Orthodoxy and modernity. Digital Library

— Ну тогда, Иван Петрович, так вы и говорите: все естественное позволено. Все ваше поведение диктуется естественным — природой там или еще чем, инстинктами, животной утробой. Вот и все. Больше мне ничего не надо.

— Но ты как будто чем-то недоволен. — Я не недоволен, а меня всего трясет от негодования, — кипятился я. — До чего же может дойти наука! До какого безумия, до какого позора можно дойти с вашей биологией! До какого издевательства, глумления над человеком можно дойти! Мне захотелось насиловать женщину — вы при этом справшиваете только то, естественно ли это. Я увидел у другого вкусный кусок — вы при этом озабочены только одним вопросом: естественно ли человеку есть вкусные вещи? Я избил свою кухарку за то, что она переплатила лишний рубль на базаре, и—вы уже разрешаете это, на том основании, что человеку естественно бережливо относиться к средствам, которые заработаны собственным трудом. Но ведь для иной женщины естественно и уклониться от мужчины, а кухарке естественно зажилить себе лишний рубль, опять-таки все для того же, чтобы удовлетворить ваше "естество", вашу "природу". Что же это получается? Война всех против всех? Наука проповедует первобытное звериное царство? Биология оправдывает первобытную дикость, первобытное варварство? Для зверства, для дикости, для варварства, для всех этих инстинктов, естественных потребностей, для борьбы за существование — нет никакой узды, нет никакого закона, никакой совести, нет ничего разумного, человеческого, осмысленного? К черту вашу естественность, вашу жизнь и вашу биологию!

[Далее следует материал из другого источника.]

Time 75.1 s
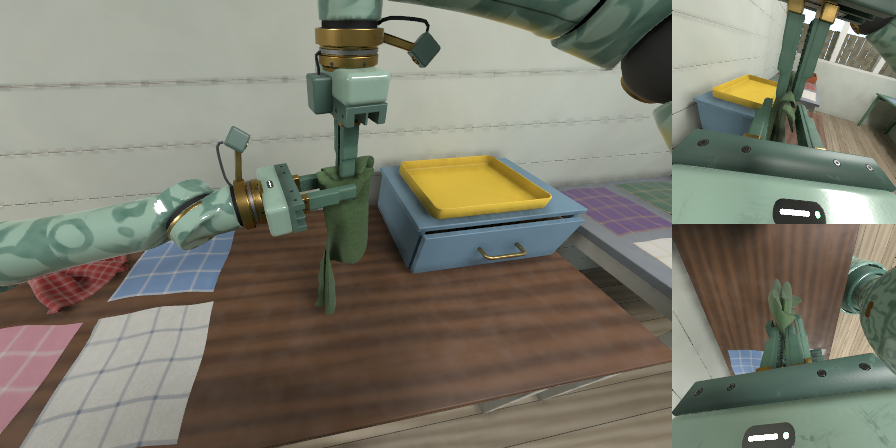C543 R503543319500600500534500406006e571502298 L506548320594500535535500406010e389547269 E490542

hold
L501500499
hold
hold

Споры с Иваном Петровичем ни к чему не приводили. Я уходил от него без всякого утешения; и только еще одна цитадель беспомощно рушилась передо мною — это отвлеченная наука в ее попытках осмыслить жизнь и, главное, оправдать всю дикость и зверство, которыми эта жизнь наполнена. Естественность зверства, законность дикости, нормальность людоедства меня не устраивали. Да, можно так рассуждать: раз все естественно, все и позволено. Но я чувствовал, что жизнь надо как-то переосмыслить, что жизнь надо переделать, что надо установить какую-то другую естественность, что надо хвалиться какими-то другими нормами. Никакие инстинкты, будь они трижды естественны, ни кошачьи, ни собачьи, как бы они ни были достаточны для объяснения жизни, меня не устраивали. Я смутно чувствовал, хотя тогда еще и не сознавал отчетливо, что жизнь мало объяснить, что ее надо и переделывать. Но что было делать? Куда было идти? С кем было советоваться?

* * *

Я шел в народ, в низы. Я шел к образованным и ученым. Но нигде не находил себе удовлетворения.

Помню, однажды я оказался в деревне. Это было в старое время; и деревня, правда, была далеко не на высоте. Но вот примерно какие разговоры велись.

Живу у приличного крестьянина, работящего и степенного, тогда пока еще маленького кулачка (а что было с ним потом, не знаю).

— Ну и что же, Панкратыч? — заговаривал я. — Так, значит, и помрем, правды не видамши?

— Зачем не видамши? — рассудительно отвечал тот. — Правда есть. И есть, и будет.

— Где же ты нашел правду, Панкратыч?

— Да ну хоша в тебе... Ты ведь ученый? Вот тебе и правда. Я внутренне улыбнулся, но внешне улыбку сдержал и продолжал в серьезном тоне:

— Брось, Панкратыч, вола вертеть. У тебя вон ребята сарай с сеном подожгли, а ты говоришь "есть и будет". Выходит, что нет и не будет.

— Ребята — дураки. Бог разумом обидел. — А вот дурость не заставила же их на тебя поработать, да это самое сено поскосить, да посвозить, да в сарай для тебя уложить. А то, вишь ты, что заставила дурость делать — сарай поджигать!